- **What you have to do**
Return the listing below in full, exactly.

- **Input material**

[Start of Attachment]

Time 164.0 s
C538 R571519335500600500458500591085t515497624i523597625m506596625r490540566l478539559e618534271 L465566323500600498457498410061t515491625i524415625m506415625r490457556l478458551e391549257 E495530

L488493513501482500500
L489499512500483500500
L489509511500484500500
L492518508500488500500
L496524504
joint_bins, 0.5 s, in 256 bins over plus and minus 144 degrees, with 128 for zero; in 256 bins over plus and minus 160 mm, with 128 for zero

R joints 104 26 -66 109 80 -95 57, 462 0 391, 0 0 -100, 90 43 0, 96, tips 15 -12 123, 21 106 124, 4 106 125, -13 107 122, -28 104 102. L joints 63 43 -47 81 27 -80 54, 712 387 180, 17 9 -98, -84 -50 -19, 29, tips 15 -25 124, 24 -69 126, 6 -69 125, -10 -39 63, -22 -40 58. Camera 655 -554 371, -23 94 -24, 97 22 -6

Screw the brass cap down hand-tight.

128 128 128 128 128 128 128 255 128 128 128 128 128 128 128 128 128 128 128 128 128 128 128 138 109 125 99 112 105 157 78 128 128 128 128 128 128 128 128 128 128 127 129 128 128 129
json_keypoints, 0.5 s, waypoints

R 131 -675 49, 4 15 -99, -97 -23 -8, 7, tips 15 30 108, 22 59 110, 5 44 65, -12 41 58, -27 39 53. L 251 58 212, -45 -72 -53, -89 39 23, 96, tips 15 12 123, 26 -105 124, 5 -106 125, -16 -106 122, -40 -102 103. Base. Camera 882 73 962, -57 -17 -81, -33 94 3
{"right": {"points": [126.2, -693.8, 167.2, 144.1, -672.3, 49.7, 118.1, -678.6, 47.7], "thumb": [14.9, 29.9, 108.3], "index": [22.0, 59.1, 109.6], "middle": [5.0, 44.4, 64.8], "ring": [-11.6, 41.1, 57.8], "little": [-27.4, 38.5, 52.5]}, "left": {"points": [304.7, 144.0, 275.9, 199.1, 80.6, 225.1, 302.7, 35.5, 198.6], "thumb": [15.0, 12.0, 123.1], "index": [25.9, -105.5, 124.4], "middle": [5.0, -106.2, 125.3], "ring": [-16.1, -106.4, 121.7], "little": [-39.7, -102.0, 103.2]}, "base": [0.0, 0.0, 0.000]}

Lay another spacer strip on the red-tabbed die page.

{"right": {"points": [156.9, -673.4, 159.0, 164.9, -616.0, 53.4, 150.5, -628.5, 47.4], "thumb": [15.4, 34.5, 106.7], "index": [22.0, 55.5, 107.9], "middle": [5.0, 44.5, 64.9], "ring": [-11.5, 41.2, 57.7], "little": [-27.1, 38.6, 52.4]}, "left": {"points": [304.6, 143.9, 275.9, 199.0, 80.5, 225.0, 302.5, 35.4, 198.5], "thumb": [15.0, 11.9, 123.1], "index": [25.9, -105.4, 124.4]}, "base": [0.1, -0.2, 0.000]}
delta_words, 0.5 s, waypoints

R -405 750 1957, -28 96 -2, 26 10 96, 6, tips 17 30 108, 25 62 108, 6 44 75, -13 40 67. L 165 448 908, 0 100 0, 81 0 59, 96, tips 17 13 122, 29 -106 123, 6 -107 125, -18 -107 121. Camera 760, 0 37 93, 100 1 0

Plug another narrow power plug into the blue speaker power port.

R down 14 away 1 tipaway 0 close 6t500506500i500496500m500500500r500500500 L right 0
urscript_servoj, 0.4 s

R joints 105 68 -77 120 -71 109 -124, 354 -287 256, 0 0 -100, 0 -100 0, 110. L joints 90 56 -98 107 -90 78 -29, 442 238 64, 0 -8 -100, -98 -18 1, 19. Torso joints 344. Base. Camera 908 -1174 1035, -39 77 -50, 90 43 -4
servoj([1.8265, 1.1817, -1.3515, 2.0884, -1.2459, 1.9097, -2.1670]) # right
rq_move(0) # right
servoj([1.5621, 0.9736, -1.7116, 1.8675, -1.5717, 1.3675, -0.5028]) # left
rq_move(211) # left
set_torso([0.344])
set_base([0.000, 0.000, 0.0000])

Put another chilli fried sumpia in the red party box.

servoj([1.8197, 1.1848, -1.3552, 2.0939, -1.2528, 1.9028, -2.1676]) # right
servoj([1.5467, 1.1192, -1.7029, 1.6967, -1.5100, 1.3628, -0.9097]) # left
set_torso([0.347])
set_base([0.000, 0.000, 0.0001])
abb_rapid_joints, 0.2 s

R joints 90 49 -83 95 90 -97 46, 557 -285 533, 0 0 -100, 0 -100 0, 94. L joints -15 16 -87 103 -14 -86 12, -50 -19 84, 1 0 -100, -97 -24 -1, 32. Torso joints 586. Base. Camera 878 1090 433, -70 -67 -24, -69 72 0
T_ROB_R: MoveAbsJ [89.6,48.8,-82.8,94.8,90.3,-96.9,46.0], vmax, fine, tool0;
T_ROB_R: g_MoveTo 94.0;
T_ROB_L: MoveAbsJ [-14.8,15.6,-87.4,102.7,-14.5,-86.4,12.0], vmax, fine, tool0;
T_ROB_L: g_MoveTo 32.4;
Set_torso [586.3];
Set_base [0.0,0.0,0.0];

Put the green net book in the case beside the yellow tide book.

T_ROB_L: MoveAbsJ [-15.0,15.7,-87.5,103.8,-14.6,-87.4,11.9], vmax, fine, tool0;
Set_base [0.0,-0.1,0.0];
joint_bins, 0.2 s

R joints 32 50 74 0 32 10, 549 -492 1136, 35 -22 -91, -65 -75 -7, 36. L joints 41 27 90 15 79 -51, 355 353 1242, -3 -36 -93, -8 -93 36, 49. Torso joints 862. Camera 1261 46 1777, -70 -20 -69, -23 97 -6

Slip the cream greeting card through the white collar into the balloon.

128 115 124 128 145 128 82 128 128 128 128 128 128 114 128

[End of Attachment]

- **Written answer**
Time 164.0 s
C538 R571519335500600500458500591085t515497624i523597625m506596625r490540566l478539559e618534271 L465566323500600498457498410061t515491625i524415625m506415625r490457556l478458551e391549257 E495530

L488493513501482500500
L489499512500483500500
L489509511500484500500
L492518508500488500500
L496524504
joint_bins, 0.5 s, in 256 bins over plus and minus 144 degrees, with 128 for zero; in 256 bins over plus and minus 160 mm, with 128 for zero

R joints 104 26 -66 109 80 -95 57, 462 0 391, 0 0 -100, 90 43 0, 96, tips 15 -12 123, 21 106 124, 4 106 125, -13 107 122, -28 104 102. L joints 63 43 -47 81 27 -80 54, 712 387 180, 17 9 -98, -84 -50 -19, 29, tips 15 -25 124, 24 -69 126, 6 -69 125, -10 -39 63, -22 -40 58. Camera 655 -554 371, -23 94 -24, 97 22 -6

Screw the brass cap down hand-tight.

128 128 128 128 128 128 128 255 128 128 128 128 128 128 128 128 128 128 128 128 128 128 128 138 109 125 99 112 105 157 78 128 128 128 128 128 128 128 128 128 128 127 129 128 128 129
json_keypoints, 0.5 s, waypoints

R 131 -675 49, 4 15 -99, -97 -23 -8, 7, tips 15 30 108, 22 59 110, 5 44 65, -12 41 58, -27 39 53. L 251 58 212, -45 -72 -53, -89 39 23, 96, tips 15 12 123, 26 -105 124, 5 -106 125, -16 -106 122, -40 -102 103. Base. Camera 882 73 962, -57 -17 -81, -33 94 3
{"right": {"points": [126.2, -693.8, 167.2, 144.1, -672.3, 49.7, 118.1, -678.6, 47.7], "thumb": [14.9, 29.9, 108.3], "index": [22.0, 59.1, 109.6], "middle": [5.0, 44.4, 64.8], "ring": [-11.6, 41.1, 57.8], "little": [-27.4, 38.5, 52.5]}, "left": {"points": [304.7, 144.0, 275.9, 199.1, 80.6, 225.1, 302.7, 35.5, 198.6], "thumb": [15.0, 12.0, 123.1], "index": [25.9, -105.5, 124.4], "middle": [5.0, -106.2, 125.3], "ring": [-16.1, -106.4, 121.7], "little": [-39.7, -102.0, 103.2]}, "base": [0.0, 0.0, 0.000]}

Lay another spacer strip on the red-tabbed die page.

{"right": {"points": [156.9, -673.4, 159.0, 164.9, -616.0, 53.4, 150.5, -628.5, 47.4], "thumb": [15.4, 34.5, 106.7], "index": [22.0, 55.5, 107.9], "middle": [5.0, 44.5, 64.9], "ring": [-11.5, 41.2, 57.7], "little": [-27.1, 38.6, 52.4]}, "left": {"points": [304.6, 143.9, 275.9, 199.0, 80.5, 225.0, 302.5, 35.4, 198.5], "thumb": [15.0, 11.9, 123.1], "index": [25.9, -105.4, 124.4]}, "base": [0.1, -0.2, 0.000]}
delta_words, 0.5 s, waypoints

R -405 750 1957, -28 96 -2, 26 10 96, 6, tips 17 30 108, 25 62 108, 6 44 75, -13 40 67. L 165 448 908, 0 100 0, 81 0 59, 96, tips 17 13 122, 29 -106 123, 6 -107 125, -18 -107 121. Camera 760, 0 37 93, 100 1 0

Plug another narrow power plug into the blue speaker power port.

R down 14 away 1 tipaway 0 close 6t500506500i500496500m500500500r500500500 L right 0
urscript_servoj, 0.4 s

R joints 105 68 -77 120 -71 109 -124, 354 -287 256, 0 0 -100, 0 -100 0, 110. L joints 90 56 -98 107 -90 78 -29, 442 238 64, 0 -8 -100, -98 -18 1, 19. Torso joints 344. Base. Camera 908 -1174 1035, -39 77 -50, 90 43 -4
servoj([1.8265, 1.1817, -1.3515, 2.0884, -1.2459, 1.9097, -2.1670]) # right
rq_move(0) # right
servoj([1.5621, 0.9736, -1.7116, 1.8675, -1.5717, 1.3675, -0.5028]) # left
rq_move(211) # left
set_torso([0.344])
set_base([0.000, 0.000, 0.0000])

Put another chilli fried sumpia in the red party box.

servoj([1.8197, 1.1848, -1.3552, 2.0939, -1.2528, 1.9028, -2.1676]) # right
servoj([1.5467, 1.1192, -1.7029, 1.6967, -1.5100, 1.3628, -0.9097]) # left
set_torso([0.347])
set_base([0.000, 0.000, 0.0001])
abb_rapid_joints, 0.2 s

R joints 90 49 -83 95 90 -97 46, 557 -285 533, 0 0 -100, 0 -100 0, 94. L joints -15 16 -87 103 -14 -86 12, -50 -19 84, 1 0 -100, -97 -24 -1, 32. Torso joints 586. Base. Camera 878 1090 433, -70 -67 -24, -69 72 0
T_ROB_R: MoveAbsJ [89.6,48.8,-82.8,94.8,90.3,-96.9,46.0], vmax, fine, tool0;
T_ROB_R: g_MoveTo 94.0;
T_ROB_L: MoveAbsJ [-14.8,15.6,-87.4,102.7,-14.5,-86.4,12.0], vmax, fine, tool0;
T_ROB_L: g_MoveTo 32.4;
Set_torso [586.3];
Set_base [0.0,0.0,0.0];

Put the green net book in the case beside the yellow tide book.

T_ROB_L: MoveAbsJ [-15.0,15.7,-87.5,103.8,-14.6,-87.4,11.9], vmax, fine, tool0;
Set_base [0.0,-0.1,0.0];
joint_bins, 0.2 s

R joints 32 50 74 0 32 10, 549 -492 1136, 35 -22 -91, -65 -75 -7, 36. L joints 41 27 90 15 79 -51, 355 353 1242, -3 -36 -93, -8 -93 36, 49. Torso joints 862. Camera 1261 46 1777, -70 -20 -69, -23 97 -6

Slip the cream greeting card through the white collar into the balloon.

128 115 124 128 145 128 82 128 128 128 128 128 128 114 128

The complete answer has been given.